To approximate the solution $u$ of this PDE, we can instead look for some field $u_N$ that lives in a finite-dimensional subspace $V_N$ of $X$. Typically, we pick this finite-dimensional subspace by choosing a set of functions $\{\phi_1, \ldots, \phi_N\}$ and setting $V_N$ to be the span of these functions, in which case we can write

$u_N = \sum_{n = 1}^NU_n\phi_n$,

where $\{U_n\}$ are the coefficients of $u_N$ in this basis. The functions $\{\phi_1,\ldots,\phi_N\}$ that we use to describe the solution are the basis functions.

Finally, to reduce our infinite-dimensional problem to a finite-dimensional one, we pick another finite-dimensional subspace $W_N$ of $X$, and choose the coefficients of $u_N$ so that it is the solution of the (finite-dimensional) linear system

$A(u_N, \psi) = f(\psi)$

for all $\psi$ in $W_N$. Much like with how we selected the basis functions, we can instead write $W_N$ as the span of a set of functions $\{\psi_1,\ldots, \psi_N\}$. The functions $\{\psi_1,\ldots,\psi_N\}$ that we integrate against are the test functions. In that case, we can form the matrix $\mathscr{A}$ with entries

$\mathscr{A}_{ij} = A(\phi_j, \psi_i)$,

in which case the linear system can be written in terms of the vector $U$ of coefficients as

$\mathscr{A}U = F$.

Note that the basis functions and the trial functions do not have to be the same thing. What we need in order for the finite-dimensional approximations $u_N$ to converge to $u$ as we take larger and larger approximation spaces is that (1) the finite-dimensional problem is solvable for every $N$ and (2) a stability property, guaranteeing that $\mathscr{A}^{-1}$ is bounded as $N \to \infty$.

You could be forgiven for finding this confusing because, for self-adjoint linear elliptic PDE, the basis and test spaces are almost always the same, so people usually talk about the two spaces as if they're one and the same thing. For nice elliptic PDE, taking $W_N = V_N$ guarantees that the linear system is symmetric, and you can also prove that the approximation is quasi-optimal in a certain sense, so there's little reason to do otherwise.

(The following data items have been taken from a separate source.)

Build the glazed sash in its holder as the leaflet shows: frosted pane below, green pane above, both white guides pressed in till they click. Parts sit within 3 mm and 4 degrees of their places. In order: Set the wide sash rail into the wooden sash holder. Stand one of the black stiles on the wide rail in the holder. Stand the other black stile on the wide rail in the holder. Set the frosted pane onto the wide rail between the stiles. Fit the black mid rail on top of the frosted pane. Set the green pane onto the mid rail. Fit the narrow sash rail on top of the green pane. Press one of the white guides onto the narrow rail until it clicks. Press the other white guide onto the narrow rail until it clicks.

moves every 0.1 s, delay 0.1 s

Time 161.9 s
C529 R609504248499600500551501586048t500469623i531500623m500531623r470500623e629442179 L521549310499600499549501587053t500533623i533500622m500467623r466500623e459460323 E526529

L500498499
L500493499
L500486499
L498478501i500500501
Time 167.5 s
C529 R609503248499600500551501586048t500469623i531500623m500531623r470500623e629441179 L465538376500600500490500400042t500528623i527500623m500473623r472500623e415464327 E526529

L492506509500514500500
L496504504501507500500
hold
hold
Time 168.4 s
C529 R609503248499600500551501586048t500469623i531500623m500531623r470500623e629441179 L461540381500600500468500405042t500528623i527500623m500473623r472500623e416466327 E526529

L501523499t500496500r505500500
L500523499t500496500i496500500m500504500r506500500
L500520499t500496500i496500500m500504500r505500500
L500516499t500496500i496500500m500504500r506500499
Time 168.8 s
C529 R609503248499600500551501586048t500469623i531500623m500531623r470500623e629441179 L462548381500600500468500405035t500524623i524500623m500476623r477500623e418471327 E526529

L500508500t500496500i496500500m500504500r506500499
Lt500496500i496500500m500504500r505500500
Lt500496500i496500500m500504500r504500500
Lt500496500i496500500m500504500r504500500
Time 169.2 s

However, for other kinds of PDE, it can be advantageous to use different basis and test spaces. For example, consider an advective transport problem

$w\cdot \nabla q = f$,

where $w$ is a vector field and we want to solve for $q$. Using the same basis and test functions can lead to lots of oscillatory artifacts. A popular approach to combat this is the streamline upwind Petrov-Galerkin discretization. Suppose that the advection is along a vector field $w$, and let $\phi_n$ be a basis function. The test function $\psi_n$ is then defined in terms of the basis function and the advection field as

$\psi_n = \phi_n + \alpha w\cdot\nabla\phi_n$,

where $\alpha$ is an appropriately-selected parameter. The resulting equation is similar to upwind finite differencing, with similar improvements to numerical stability. In this case, the original problem isn't symmetric or necessarily even positive-definite. There's no symmetry to preserve by taking the basis and test spaces to be identical.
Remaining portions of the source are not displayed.